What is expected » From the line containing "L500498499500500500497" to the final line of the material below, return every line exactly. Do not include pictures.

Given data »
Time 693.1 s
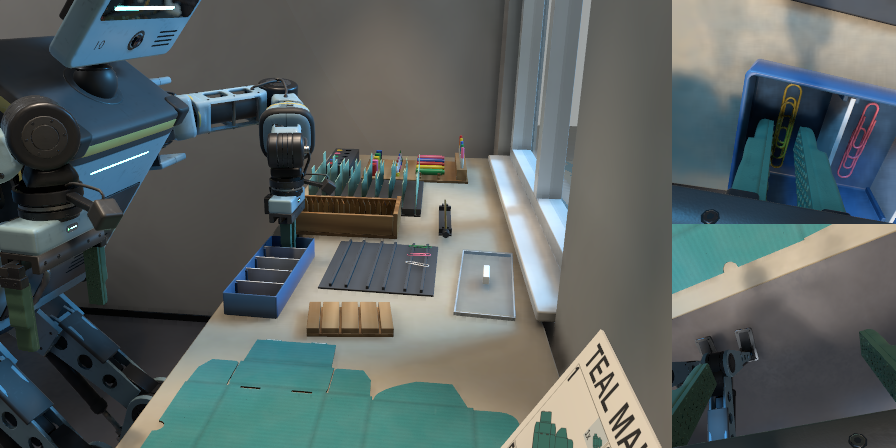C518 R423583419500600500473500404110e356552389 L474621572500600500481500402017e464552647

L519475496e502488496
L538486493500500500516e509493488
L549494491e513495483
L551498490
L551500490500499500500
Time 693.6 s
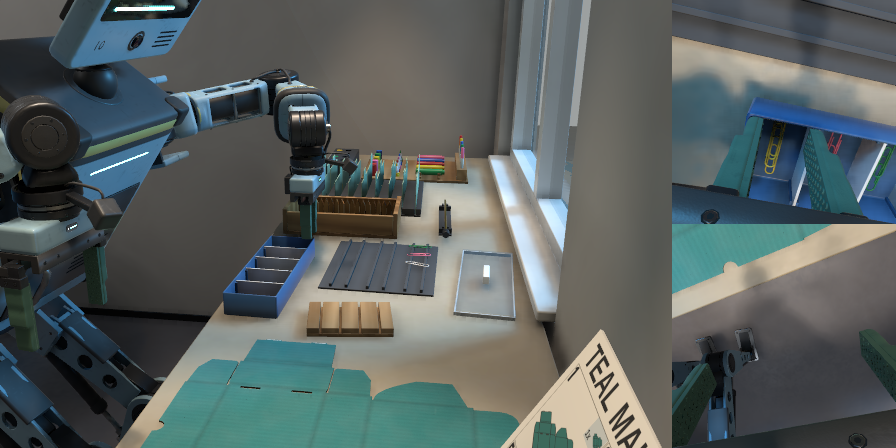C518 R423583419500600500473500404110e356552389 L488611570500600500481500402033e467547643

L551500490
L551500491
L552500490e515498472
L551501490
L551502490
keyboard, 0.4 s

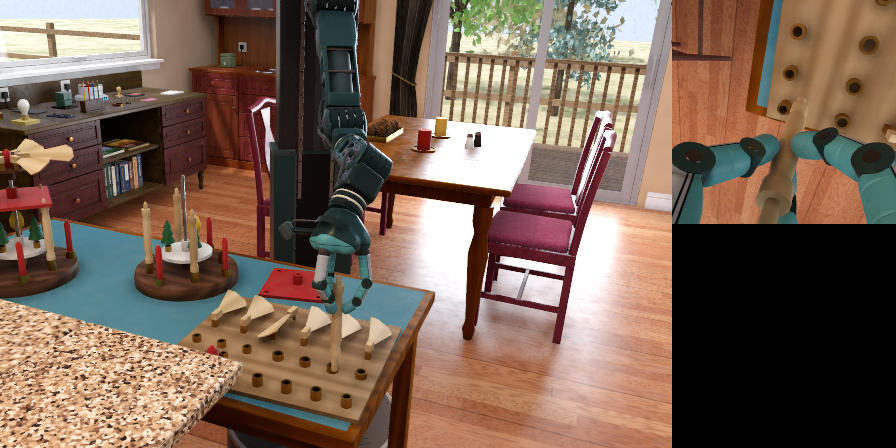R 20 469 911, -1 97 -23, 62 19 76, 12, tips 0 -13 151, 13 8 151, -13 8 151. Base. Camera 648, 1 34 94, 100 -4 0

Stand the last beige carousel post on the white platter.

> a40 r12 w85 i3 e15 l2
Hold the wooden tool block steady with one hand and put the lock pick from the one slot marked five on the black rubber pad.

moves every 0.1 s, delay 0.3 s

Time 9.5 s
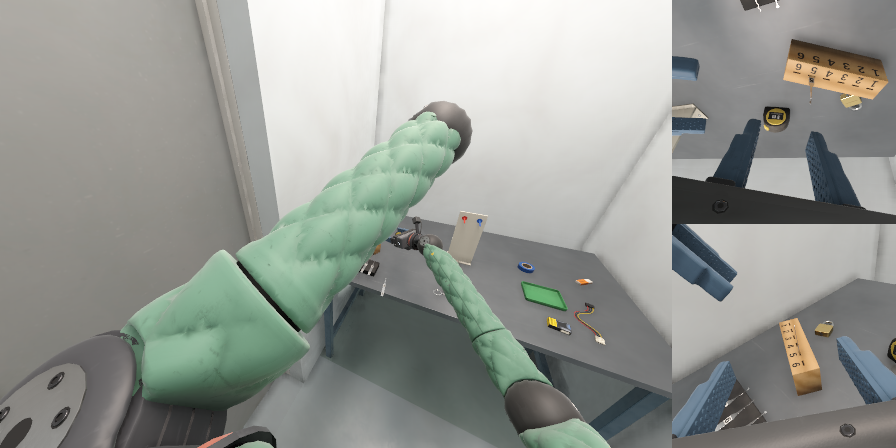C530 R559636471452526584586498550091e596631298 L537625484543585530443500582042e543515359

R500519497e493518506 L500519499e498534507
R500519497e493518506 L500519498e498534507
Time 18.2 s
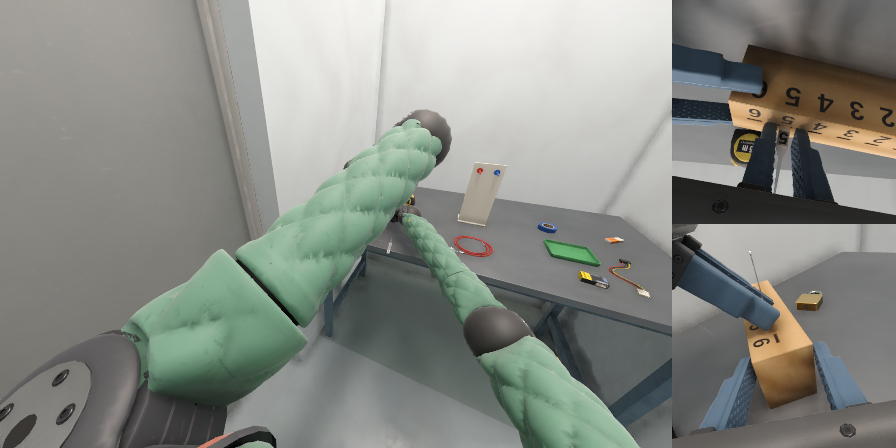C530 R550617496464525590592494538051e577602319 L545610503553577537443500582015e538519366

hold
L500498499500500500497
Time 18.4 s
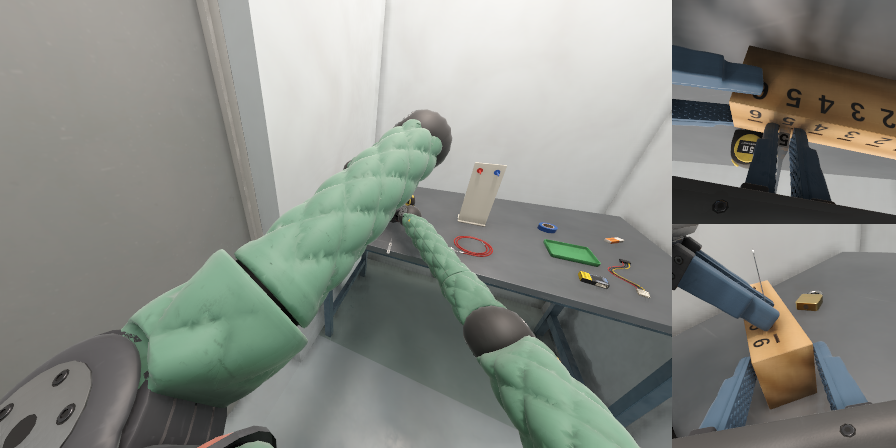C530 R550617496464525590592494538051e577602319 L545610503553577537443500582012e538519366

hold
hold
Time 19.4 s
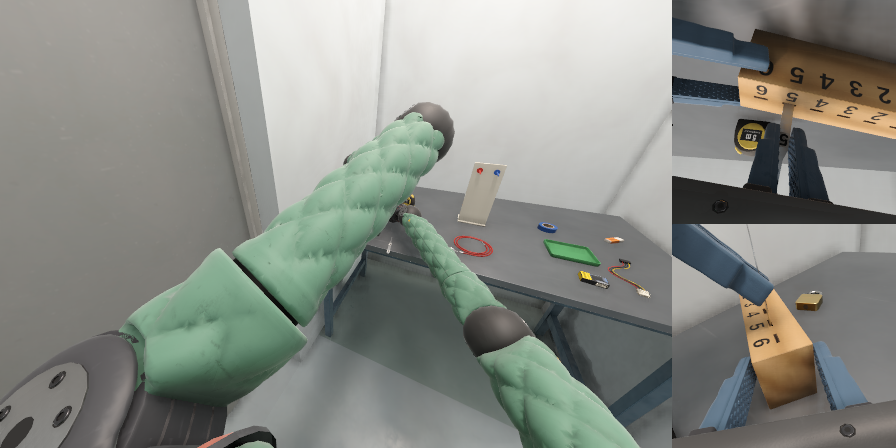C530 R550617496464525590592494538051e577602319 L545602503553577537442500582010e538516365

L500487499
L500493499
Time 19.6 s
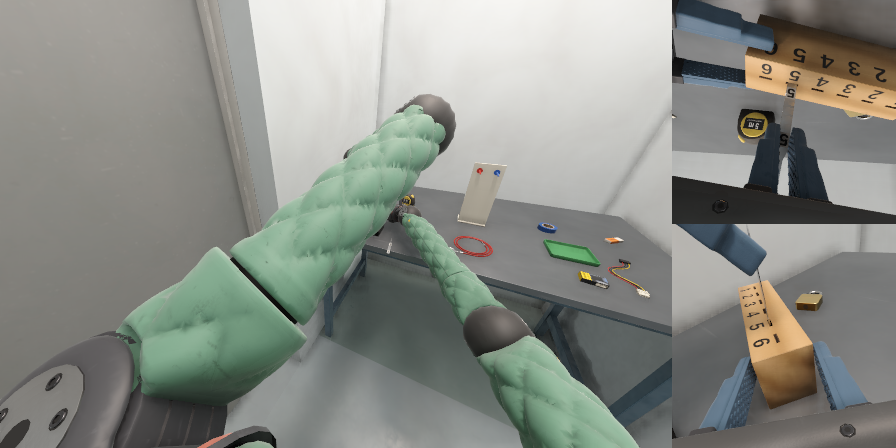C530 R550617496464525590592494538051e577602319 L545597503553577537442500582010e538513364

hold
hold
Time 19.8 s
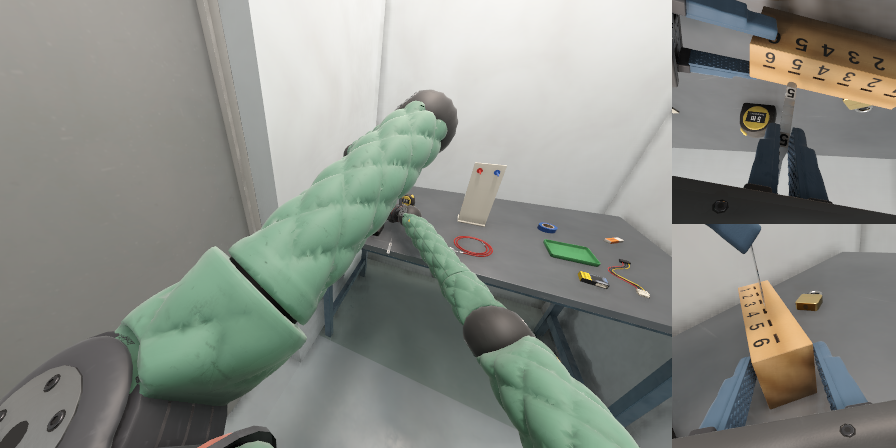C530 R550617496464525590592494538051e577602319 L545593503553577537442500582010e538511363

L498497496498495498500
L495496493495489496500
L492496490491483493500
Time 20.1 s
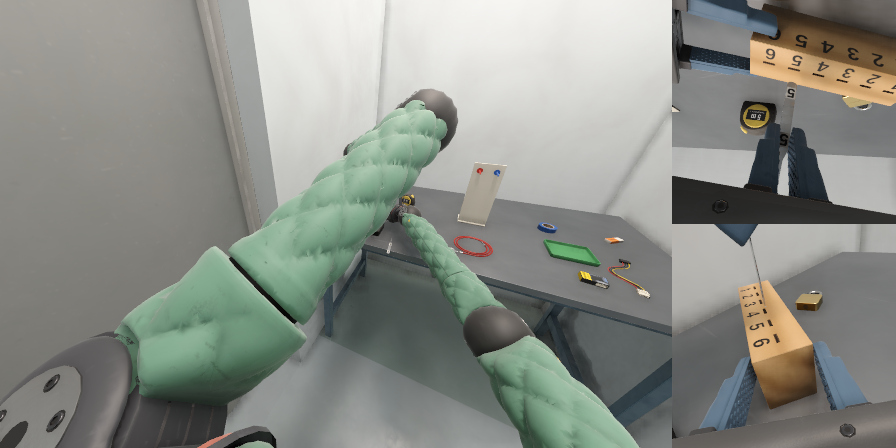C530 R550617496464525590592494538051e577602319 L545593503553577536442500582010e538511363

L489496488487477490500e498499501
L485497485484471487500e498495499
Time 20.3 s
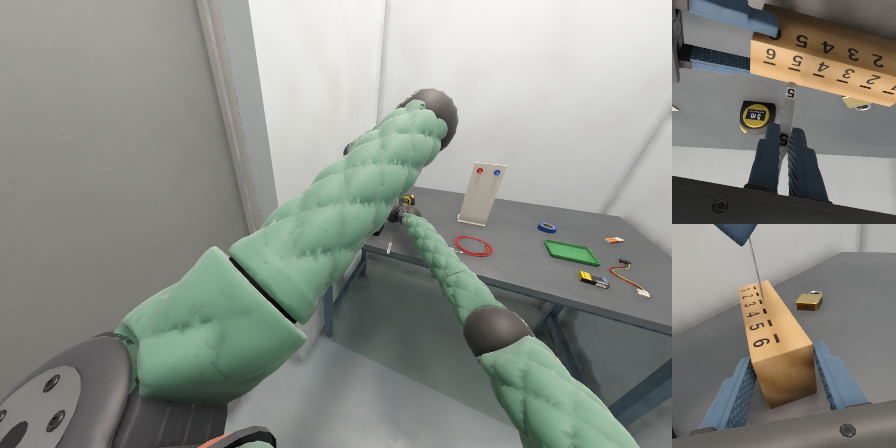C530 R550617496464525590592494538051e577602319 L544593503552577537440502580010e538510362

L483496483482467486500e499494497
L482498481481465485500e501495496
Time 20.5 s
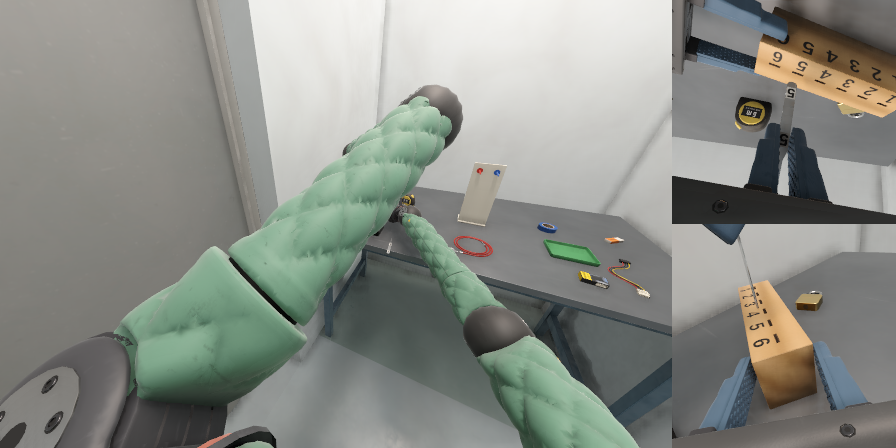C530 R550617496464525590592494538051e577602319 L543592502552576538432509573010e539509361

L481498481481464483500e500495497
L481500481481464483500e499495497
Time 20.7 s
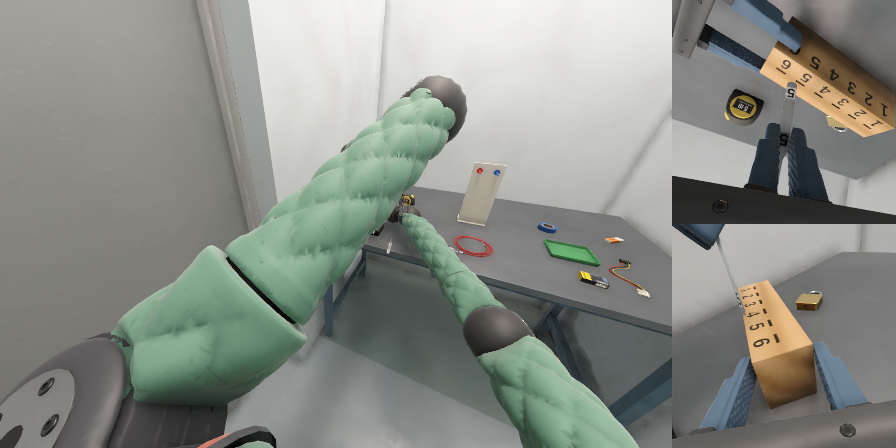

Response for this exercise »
L500498499500500500497
Time 18.4 s
C530 R550617496464525590592494538051e577602319 L545610503553577537443500582012e538519366

hold
hold
Time 19.4 s
C530 R550617496464525590592494538051e577602319 L545602503553577537442500582010e538516365

L500487499
L500493499
Time 19.6 s
C530 R550617496464525590592494538051e577602319 L545597503553577537442500582010e538513364

hold
hold
Time 19.8 s
C530 R550617496464525590592494538051e577602319 L545593503553577537442500582010e538511363

L498497496498495498500
L495496493495489496500
L492496490491483493500
Time 20.1 s
C530 R550617496464525590592494538051e577602319 L545593503553577536442500582010e538511363

L489496488487477490500e498499501
L485497485484471487500e498495499
Time 20.3 s
C530 R550617496464525590592494538051e577602319 L544593503552577537440502580010e538510362

L483496483482467486500e499494497
L482498481481465485500e501495496
Time 20.5 s
C530 R550617496464525590592494538051e577602319 L543592502552576538432509573010e539509361

L481498481481464483500e500495497
L481500481481464483500e499495497
Time 20.7 s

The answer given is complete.